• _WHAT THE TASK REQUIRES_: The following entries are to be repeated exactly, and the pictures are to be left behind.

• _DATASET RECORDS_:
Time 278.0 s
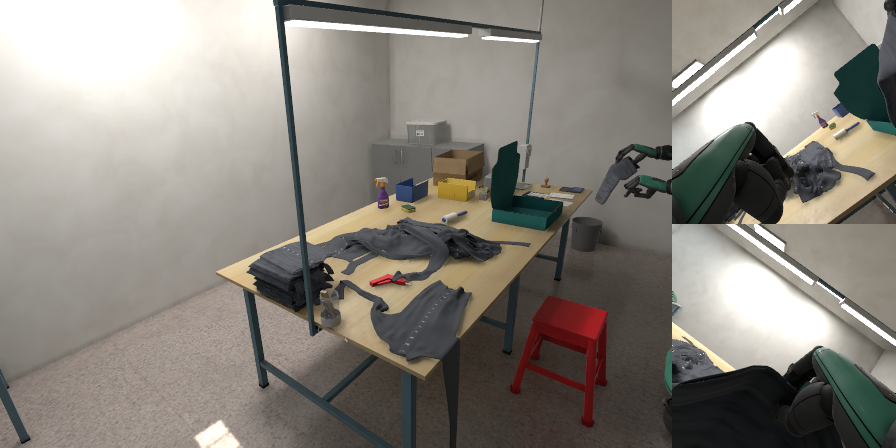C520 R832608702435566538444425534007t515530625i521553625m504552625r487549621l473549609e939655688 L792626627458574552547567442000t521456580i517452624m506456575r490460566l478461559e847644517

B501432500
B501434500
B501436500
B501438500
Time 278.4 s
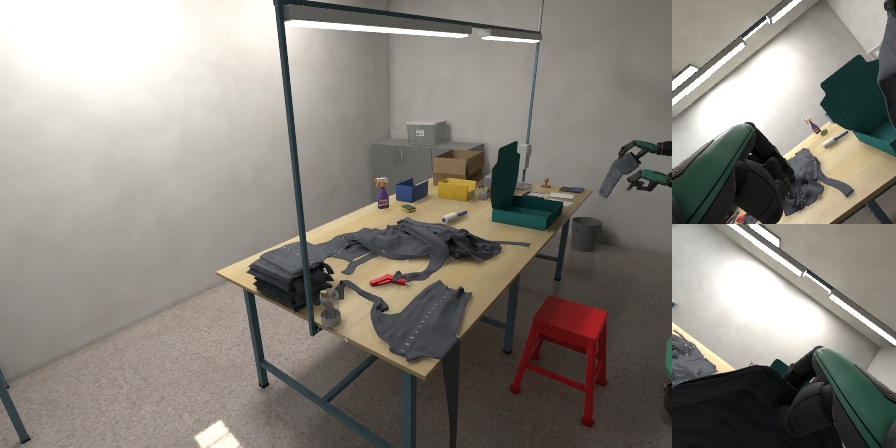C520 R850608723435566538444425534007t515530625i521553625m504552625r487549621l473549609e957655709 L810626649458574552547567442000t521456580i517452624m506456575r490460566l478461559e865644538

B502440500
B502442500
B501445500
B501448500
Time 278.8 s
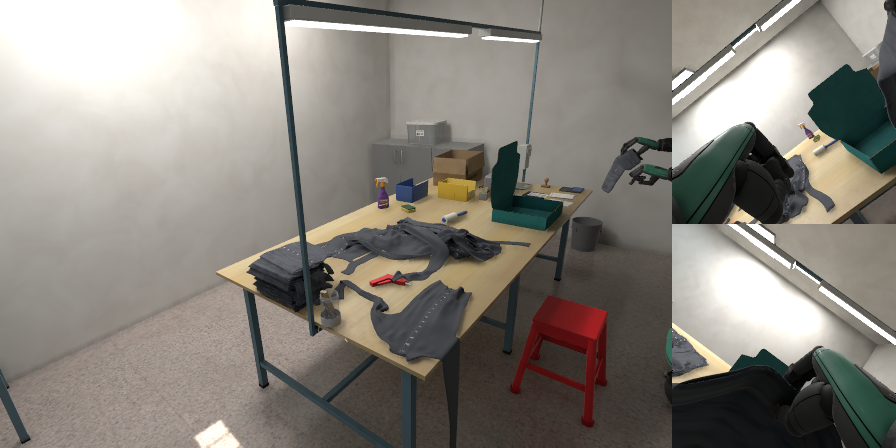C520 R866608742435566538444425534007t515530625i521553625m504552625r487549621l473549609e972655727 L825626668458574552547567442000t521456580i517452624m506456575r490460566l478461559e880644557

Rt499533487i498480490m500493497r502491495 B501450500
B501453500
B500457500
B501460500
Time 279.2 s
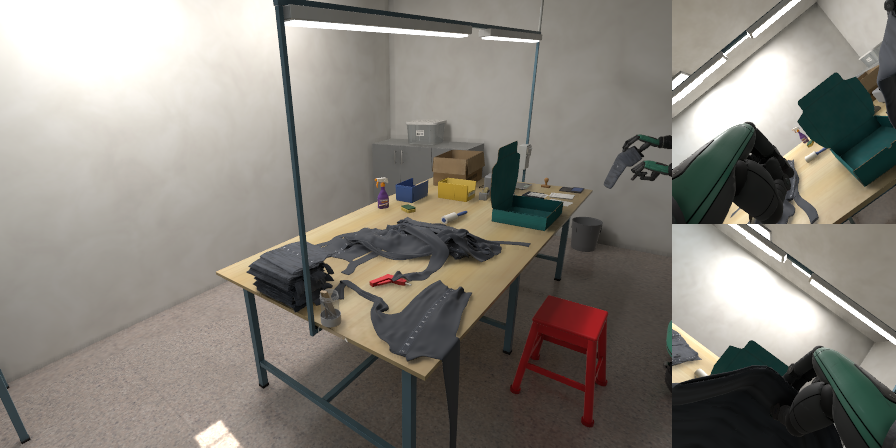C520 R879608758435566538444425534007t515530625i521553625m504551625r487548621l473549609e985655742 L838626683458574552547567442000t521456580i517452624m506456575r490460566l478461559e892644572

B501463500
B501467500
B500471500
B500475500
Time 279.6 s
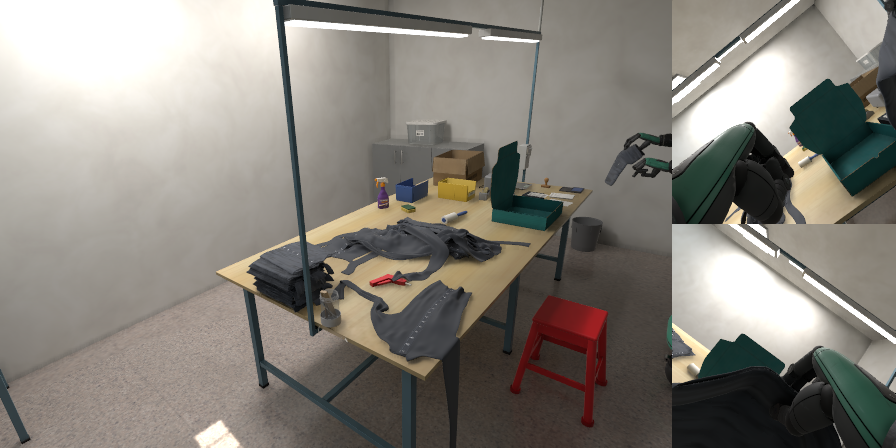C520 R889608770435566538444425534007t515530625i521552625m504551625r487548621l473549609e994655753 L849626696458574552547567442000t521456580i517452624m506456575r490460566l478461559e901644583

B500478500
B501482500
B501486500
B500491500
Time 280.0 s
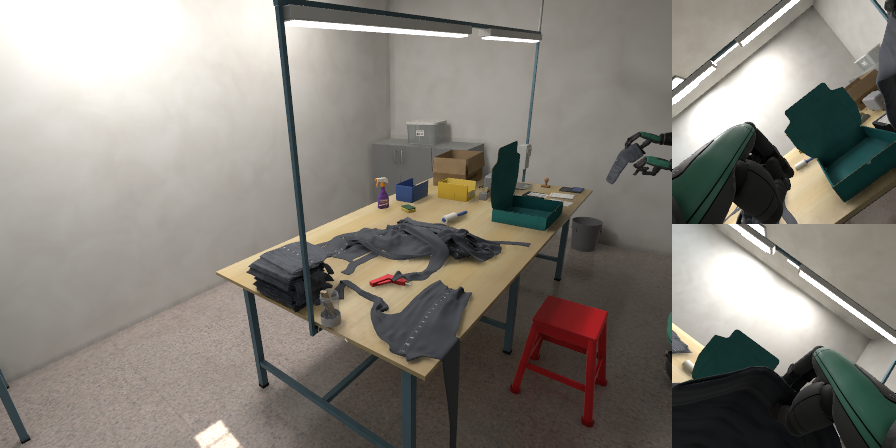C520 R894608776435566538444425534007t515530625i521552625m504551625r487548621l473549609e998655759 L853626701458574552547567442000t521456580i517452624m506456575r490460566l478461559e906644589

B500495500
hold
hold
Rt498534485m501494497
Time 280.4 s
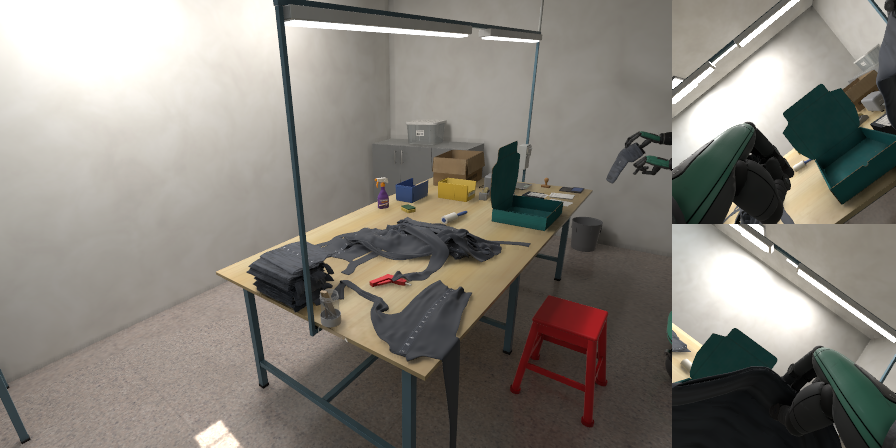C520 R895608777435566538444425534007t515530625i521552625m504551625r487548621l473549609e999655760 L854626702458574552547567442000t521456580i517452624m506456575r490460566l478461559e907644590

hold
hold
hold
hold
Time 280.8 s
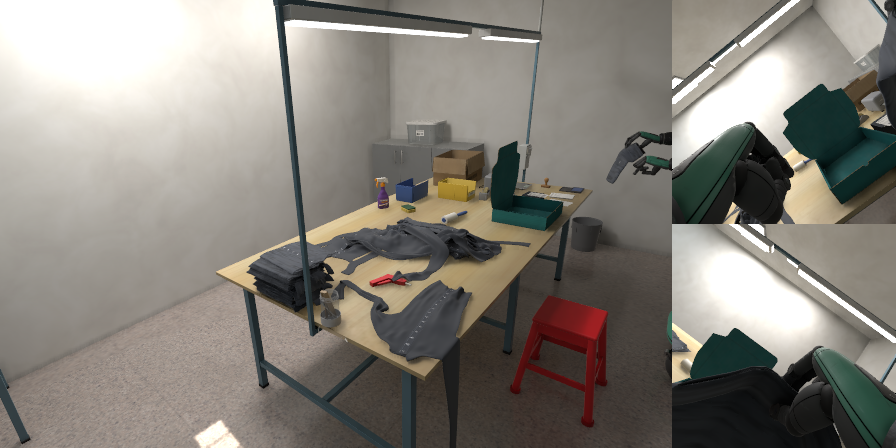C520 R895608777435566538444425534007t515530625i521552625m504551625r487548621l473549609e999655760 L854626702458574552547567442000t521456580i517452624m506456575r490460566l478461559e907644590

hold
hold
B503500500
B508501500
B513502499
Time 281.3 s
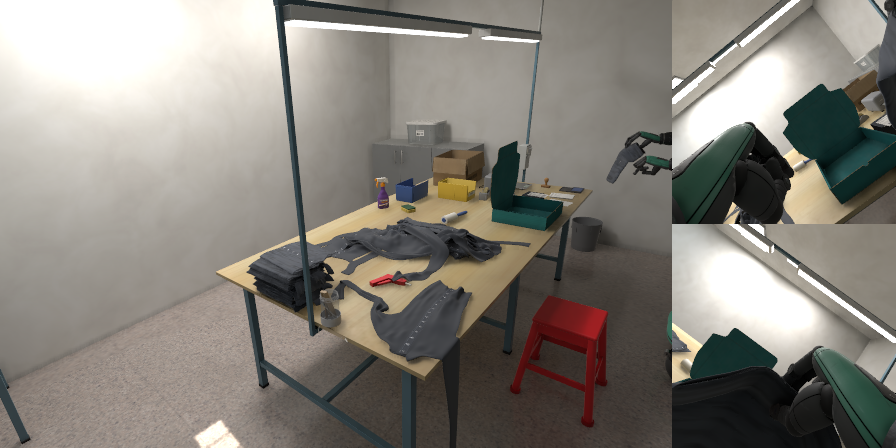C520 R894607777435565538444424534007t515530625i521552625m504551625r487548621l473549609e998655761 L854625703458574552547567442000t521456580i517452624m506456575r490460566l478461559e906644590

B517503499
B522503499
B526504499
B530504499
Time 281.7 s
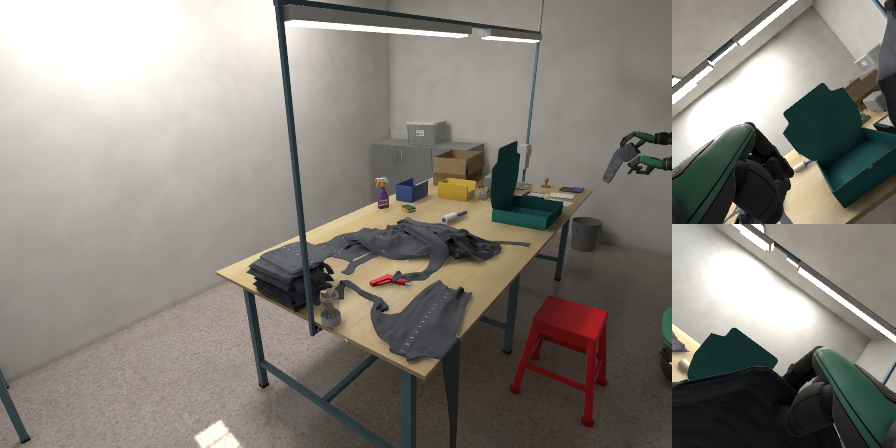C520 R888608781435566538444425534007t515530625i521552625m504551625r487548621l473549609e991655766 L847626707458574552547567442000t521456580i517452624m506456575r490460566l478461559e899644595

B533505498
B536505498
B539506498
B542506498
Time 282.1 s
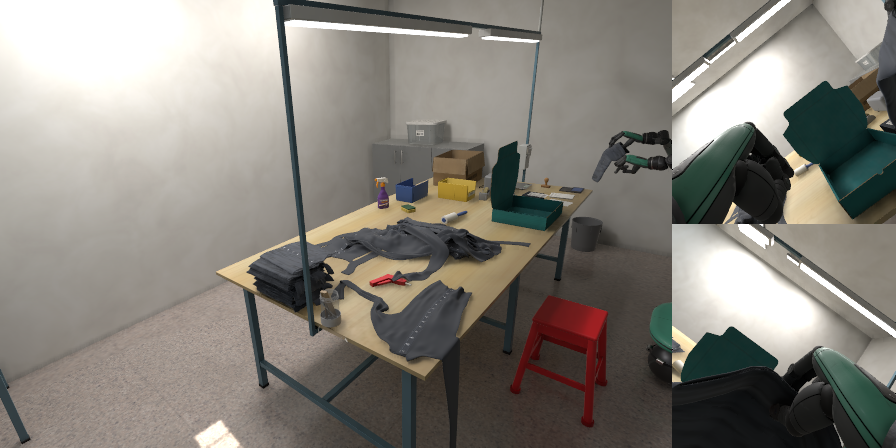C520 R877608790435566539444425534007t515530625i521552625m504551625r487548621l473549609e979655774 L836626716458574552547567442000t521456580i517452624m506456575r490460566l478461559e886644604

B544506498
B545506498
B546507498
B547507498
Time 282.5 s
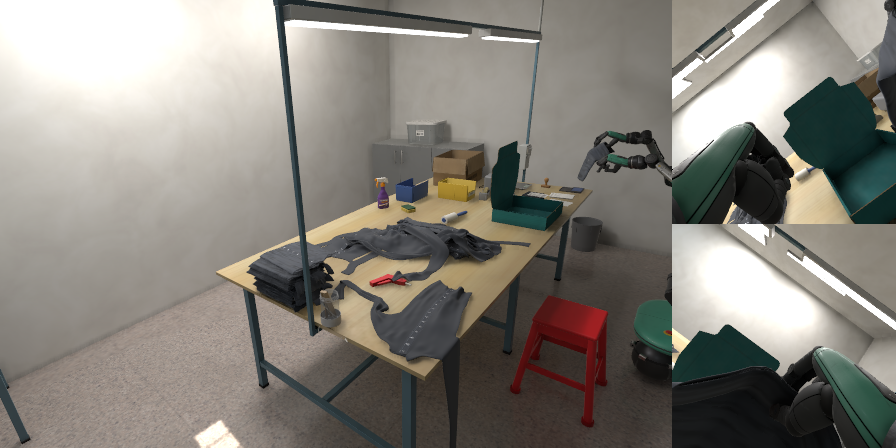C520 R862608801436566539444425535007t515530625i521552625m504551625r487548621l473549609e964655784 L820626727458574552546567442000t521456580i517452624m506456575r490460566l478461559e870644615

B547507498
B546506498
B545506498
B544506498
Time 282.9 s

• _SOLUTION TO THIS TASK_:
Time 278.0 s
C520 R832608702435566538444425534007t515530625i521553625m504552625r487549621l473549609e939655688 L792626627458574552547567442000t521456580i517452624m506456575r490460566l478461559e847644517

B501432500
B501434500
B501436500
B501438500
Time 278.4 s
C520 R850608723435566538444425534007t515530625i521553625m504552625r487549621l473549609e957655709 L810626649458574552547567442000t521456580i517452624m506456575r490460566l478461559e865644538

B502440500
B502442500
B501445500
B501448500
Time 278.8 s
C520 R866608742435566538444425534007t515530625i521553625m504552625r487549621l473549609e972655727 L825626668458574552547567442000t521456580i517452624m506456575r490460566l478461559e880644557

Rt499533487i498480490m500493497r502491495 B501450500
B501453500
B500457500
B501460500
Time 279.2 s
C520 R879608758435566538444425534007t515530625i521553625m504551625r487548621l473549609e985655742 L838626683458574552547567442000t521456580i517452624m506456575r490460566l478461559e892644572

B501463500
B501467500
B500471500
B500475500
Time 279.6 s
C520 R889608770435566538444425534007t515530625i521552625m504551625r487548621l473549609e994655753 L849626696458574552547567442000t521456580i517452624m506456575r490460566l478461559e901644583

B500478500
B501482500
B501486500
B500491500
Time 280.0 s
C520 R894608776435566538444425534007t515530625i521552625m504551625r487548621l473549609e998655759 L853626701458574552547567442000t521456580i517452624m506456575r490460566l478461559e906644589

B500495500
hold
hold
Rt498534485m501494497
Time 280.4 s
C520 R895608777435566538444425534007t515530625i521552625m504551625r487548621l473549609e999655760 L854626702458574552547567442000t521456580i517452624m506456575r490460566l478461559e907644590

hold
hold
hold
hold
Time 280.8 s
C520 R895608777435566538444425534007t515530625i521552625m504551625r487548621l473549609e999655760 L854626702458574552547567442000t521456580i517452624m506456575r490460566l478461559e907644590

hold
hold
B503500500
B508501500
B513502499
Time 281.3 s
C520 R894607777435565538444424534007t515530625i521552625m504551625r487548621l473549609e998655761 L854625703458574552547567442000t521456580i517452624m506456575r490460566l478461559e906644590

B517503499
B522503499
B526504499
B530504499
Time 281.7 s
C520 R888608781435566538444425534007t515530625i521552625m504551625r487548621l473549609e991655766 L847626707458574552547567442000t521456580i517452624m506456575r490460566l478461559e899644595

B533505498
B536505498
B539506498
B542506498
Time 282.1 s
C520 R877608790435566539444425534007t515530625i521552625m504551625r487548621l473549609e979655774 L836626716458574552547567442000t521456580i517452624m506456575r490460566l478461559e886644604

B544506498
B545506498
B546507498
B547507498
Time 282.5 s
C520 R862608801436566539444425535007t515530625i521552625m504551625r487548621l473549609e964655784 L820626727458574552546567442000t521456580i517452624m506456575r490460566l478461559e870644615

B547507498
B546506498
B545506498
B544506498
Time 282.9 s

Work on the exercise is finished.